On New Year's Day, the Combat Command was in a new assembly area. I was standing in Eleanor's ring mount with a pair of German binoculars watching fighters and bombers in a dogfight right over my head. It was a clear, cold day. Then something flashed across my lenses and I said "What the hell is that?" I realized it was a fast-moving airplane - very fast. I had just seen my first jet, but didn't know it.
On January 3, 1945 we left Eleanor to go on foot in the big attack to push the Germans out of Belgium. The snow was deep by that time - maybe 14-15 inches, and we still had our regular GI uniforms, no special winter gear, and no white coveralls like the krauts had.
During the middle of the Bulge, we came out of the line and E-12 came up to us. We had a short rest, got new socks, long overcoats, and the big twelve buckle overshoes - then back into the fight. That was the last time I saw Eleanor. I know she went on to the end of the war and wound up no one knows where.
E-12 was a good vehicle. She was made by White and gave us a great ride when we were with her. She was infinitely more comfortable than the back deck of a Sherman M4 tank. And it sure beat walking. Her armor wasn't that much, but when we were in her it was all we had, and it felt good.

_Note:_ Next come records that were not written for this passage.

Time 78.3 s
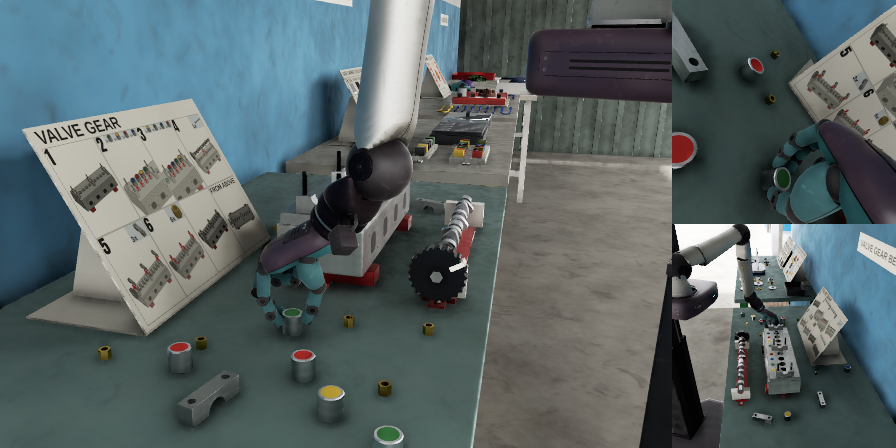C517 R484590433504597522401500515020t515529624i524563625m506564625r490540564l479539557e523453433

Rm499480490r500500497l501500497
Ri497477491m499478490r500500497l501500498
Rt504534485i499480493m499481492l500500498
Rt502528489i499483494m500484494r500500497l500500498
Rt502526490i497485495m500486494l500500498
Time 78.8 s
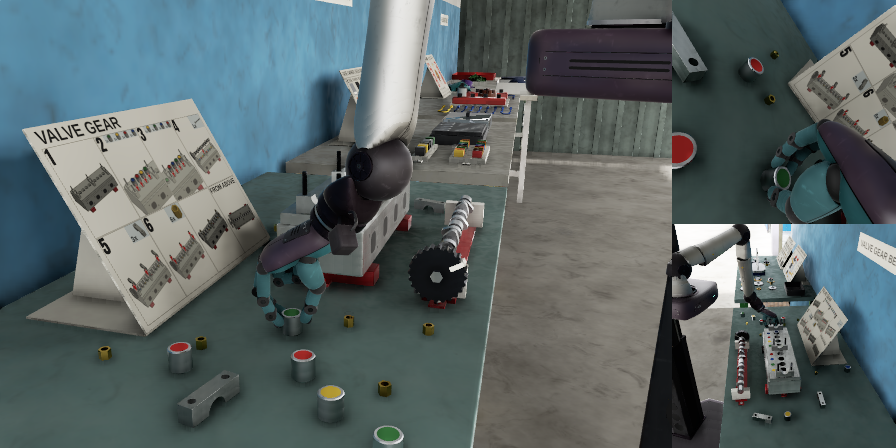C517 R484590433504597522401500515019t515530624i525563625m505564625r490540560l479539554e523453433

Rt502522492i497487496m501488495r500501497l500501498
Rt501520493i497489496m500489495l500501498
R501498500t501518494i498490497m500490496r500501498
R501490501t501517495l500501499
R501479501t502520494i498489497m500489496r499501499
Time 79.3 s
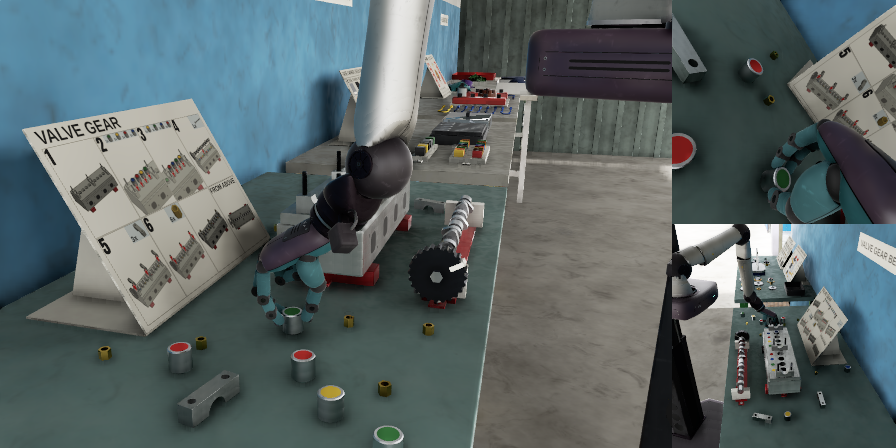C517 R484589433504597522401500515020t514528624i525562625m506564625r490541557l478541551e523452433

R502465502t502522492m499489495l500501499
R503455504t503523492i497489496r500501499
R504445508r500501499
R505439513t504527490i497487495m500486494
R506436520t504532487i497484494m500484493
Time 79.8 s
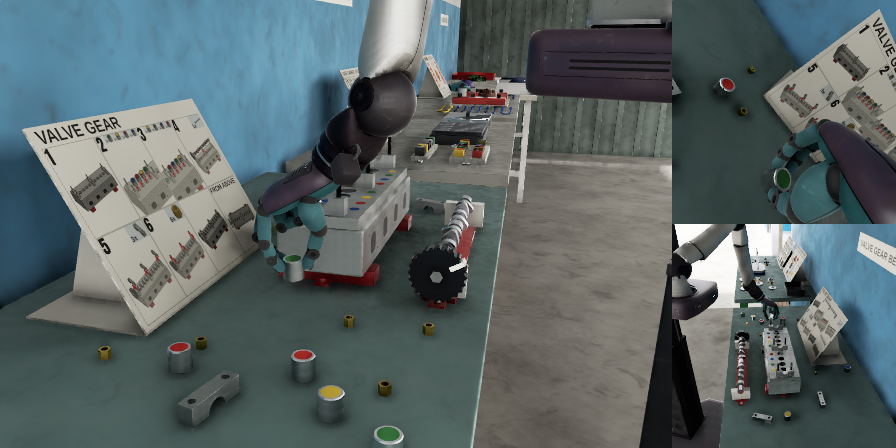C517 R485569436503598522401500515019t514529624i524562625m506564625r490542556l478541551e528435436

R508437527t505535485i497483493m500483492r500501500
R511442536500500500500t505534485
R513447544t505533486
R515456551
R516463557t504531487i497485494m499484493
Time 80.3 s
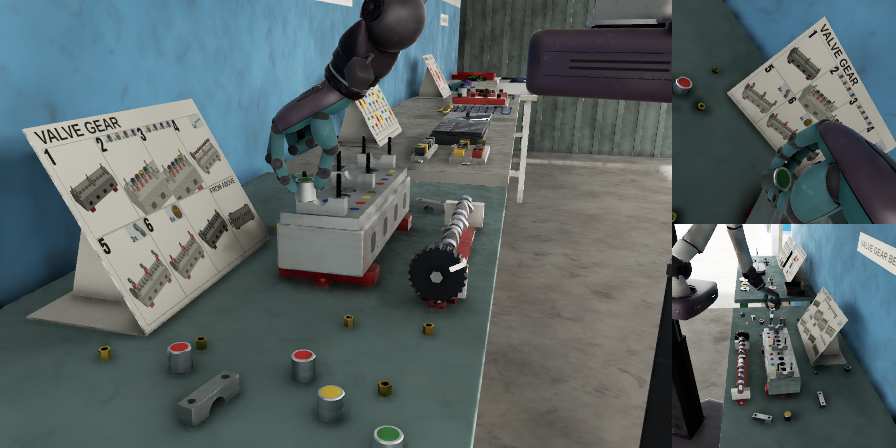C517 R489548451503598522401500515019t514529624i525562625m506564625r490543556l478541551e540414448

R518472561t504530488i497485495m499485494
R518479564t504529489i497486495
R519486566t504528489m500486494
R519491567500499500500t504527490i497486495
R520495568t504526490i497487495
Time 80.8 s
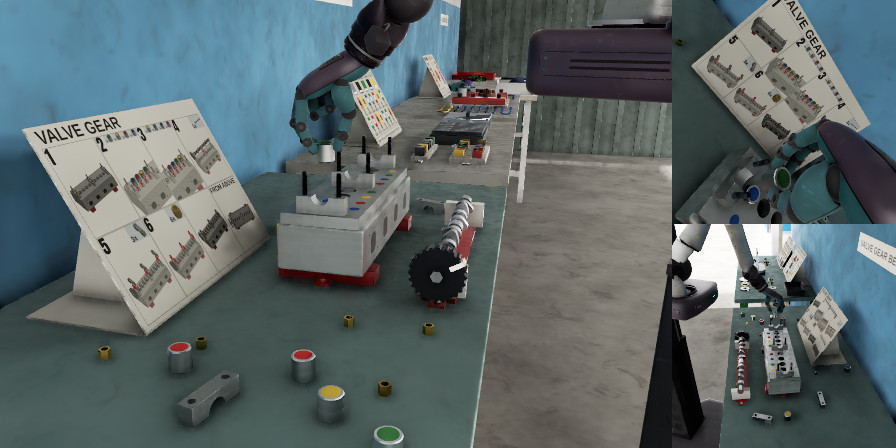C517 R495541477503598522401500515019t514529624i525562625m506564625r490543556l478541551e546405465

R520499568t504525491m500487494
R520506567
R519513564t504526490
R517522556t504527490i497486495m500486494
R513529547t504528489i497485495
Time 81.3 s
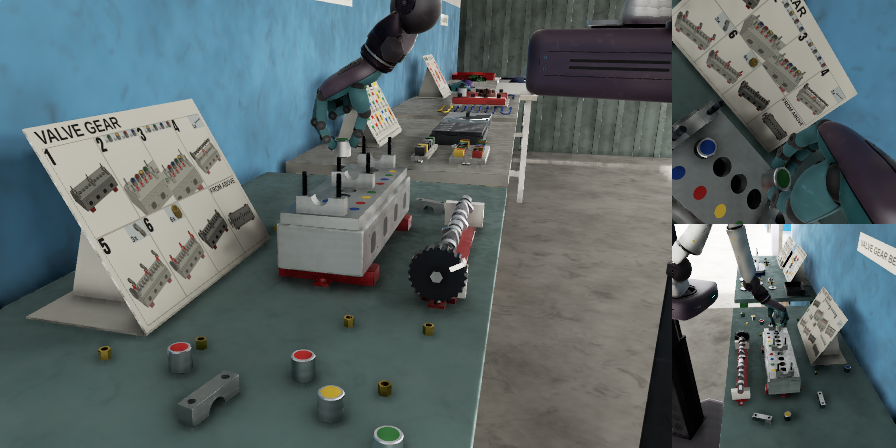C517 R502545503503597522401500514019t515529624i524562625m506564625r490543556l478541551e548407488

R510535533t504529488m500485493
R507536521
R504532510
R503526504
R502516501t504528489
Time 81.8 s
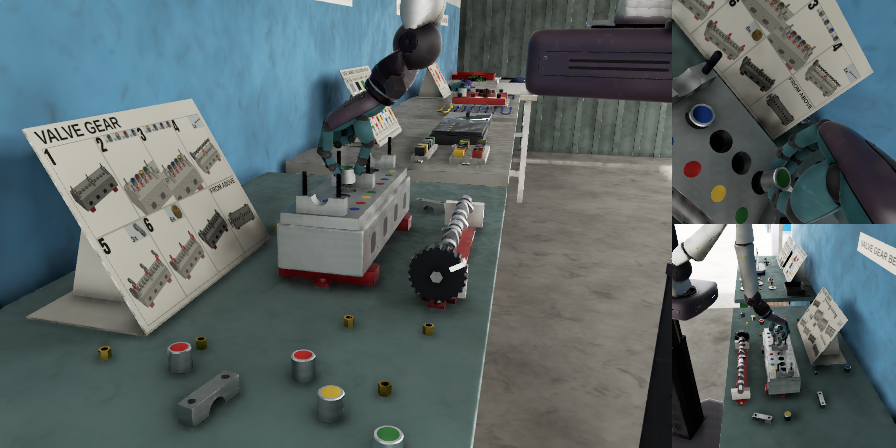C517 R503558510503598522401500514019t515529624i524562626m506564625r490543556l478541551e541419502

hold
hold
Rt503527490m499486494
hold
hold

I went to the ETO in the USCG Wakefield, a large fast transport that carried many thousands of troops across the Atlantic. I tracked the Wakefield on her last journeys and found that she ended up in India and then was scrapped. Eleanor took our troops from England to France to Belgium then to Germany, and I have often wondered where she finished her travels. Maybe, as war surplus, she continued to fight on in Israel, or Russia, Africa, or South America. Wherever, I'm sure she carried on, just as reliable as she was with the 3rd Armored Division.